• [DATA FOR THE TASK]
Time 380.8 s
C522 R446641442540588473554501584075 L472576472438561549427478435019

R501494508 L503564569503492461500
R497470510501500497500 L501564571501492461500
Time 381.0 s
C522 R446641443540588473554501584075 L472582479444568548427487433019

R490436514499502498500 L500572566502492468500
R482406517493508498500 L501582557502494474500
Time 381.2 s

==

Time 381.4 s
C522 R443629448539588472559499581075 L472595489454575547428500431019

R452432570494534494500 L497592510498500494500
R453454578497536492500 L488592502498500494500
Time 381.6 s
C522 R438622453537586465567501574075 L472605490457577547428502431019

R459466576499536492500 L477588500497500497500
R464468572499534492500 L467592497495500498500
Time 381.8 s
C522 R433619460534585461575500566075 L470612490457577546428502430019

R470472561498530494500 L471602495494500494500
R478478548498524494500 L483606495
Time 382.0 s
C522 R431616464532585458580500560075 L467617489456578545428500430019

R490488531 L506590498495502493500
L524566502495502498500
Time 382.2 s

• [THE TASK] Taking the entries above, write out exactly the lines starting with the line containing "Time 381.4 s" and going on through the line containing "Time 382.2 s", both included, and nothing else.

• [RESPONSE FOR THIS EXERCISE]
Time 381.4 s
C522 R443629448539588472559499581075 L472595489454575547428500431019

R452432570494534494500 L497592510498500494500
R453454578497536492500 L488592502498500494500
Time 381.6 s
C522 R438622453537586465567501574075 L472605490457577547428502431019

R459466576499536492500 L477588500497500497500
R464468572499534492500 L467592497495500498500
Time 381.8 s
C522 R433619460534585461575500566075 L470612490457577546428502430019

R470472561498530494500 L471602495494500494500
R478478548498524494500 L483606495
Time 382.0 s
C522 R431616464532585458580500560075 L467617489456578545428500430019

R490488531 L506590498495502493500
L524566502495502498500
Time 382.2 s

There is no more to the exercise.